Doenças, hospital, família a volta do leito. Corrupção, empreiteiras, mordomia. Homossexualidade, vergonha, revelação. Imaturidade, drogas, dependência. Aposentadoria precoce, solidão, subordinação. Pai déspota, mãe submissa, família disfuncional. Morte, segredos. Infelicidade. Desenvolvida em tempo real, como no filme “Festim diabólico”, de Hitchcock, “A tropa”, primeiro texto de Gustavo Pinheiro, consegue que todas essas palavras ganhem significado ainda maior.
Com a coragem de construir uma trama — centrada em diálogos formados por frases curtas — que discute a angústia presente dos personagens, assim como aponta para fatos acontecidos no passado, Gustavo Pinheiro é um autor maduro, com as doses equilibradas entre palavras, ações. O recurso de iluminar o personagem nos textos de flash-back é elemento dramatúrgico importante para manter a coerência do fluxo narrativo.
“A tropa” se passa durante a visita de quatro filhos ao pai, hospitalizado em consequência de uma queda. É quase que um jogo de basquete, de quatro (os filhos) contra um (o pai), no qual cada um marca pontos, corta, defende e impede o outro de jogar. Uma verdadeira babel, o encontro. O pai (coronel do Exército, autoritário, adepto da ditadura), excelente composição de Otávio Augusto, é rodeado pelos quatro filhos, todos nomeados a partir dos ditadores — Humberto, Arthur, Emílio, Ernesto, João Baptista, interpretados por Alexandre Menezes, Daniel Marano, Edu Fernandes e Rafael Morpanini. Os atores, ainda que não possuam o físico do papel — mais jovens do que os personagens, conseguem transmitir as diferenças entre os irmãos. Todos são uns fracassados na vida, esforçando-se para aparentar bem-estar, harmonia familiar e os caminhos equivocados em que foram lançados.

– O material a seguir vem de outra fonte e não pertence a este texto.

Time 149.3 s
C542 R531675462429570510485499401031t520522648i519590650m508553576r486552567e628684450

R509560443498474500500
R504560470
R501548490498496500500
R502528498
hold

A direção de César Augusto encontra a firme sintonia entre a ironia fina dos textos, o impacto da revelação dos fatos, a movimentação e o compromisso da atuação de tempo real. Não há exageros e, muito menos, trejeitos, naturalismo, nem tentativa alguma de paródia. O caminho escolhido demonstra que César Augusto é diretor versátil e sempre capaz de imprimir ao texto as nuances do significado que o autor quer alcançar. Atenua o drama da situação, mas, sem nenhum perdão e sem pieguismo, permite que a força da cena final provoque impacto, sem quebrar o ritmo natural de toda a peça.
Mesmo considerando que tudo acontece pelo texto, pela voz, pelos diálogos, pois trancados em um pequeno espaço limitado de um quarto de hospital, com um personagem principal imóvel, “A tropa” consegue alcançar um significado atual e permanente, apesar de contar uma história com origem em traumas pessoais, sociais e históricos que se referem a um período difícil da nação brasileira. O choque entre os horrores da ditadura e uma vida aparentemente normal, um personagem que tem todos os elementos da falta de afeto — marido repressor, pai violento —, focado em sua própria vida, em enaltecer o que é inaceitável (a falta de liberdade), faz com que o sentido seja centrado na capacidade de se renegar aquilo que nos destrói e faz mal. É o pai, mas ele não.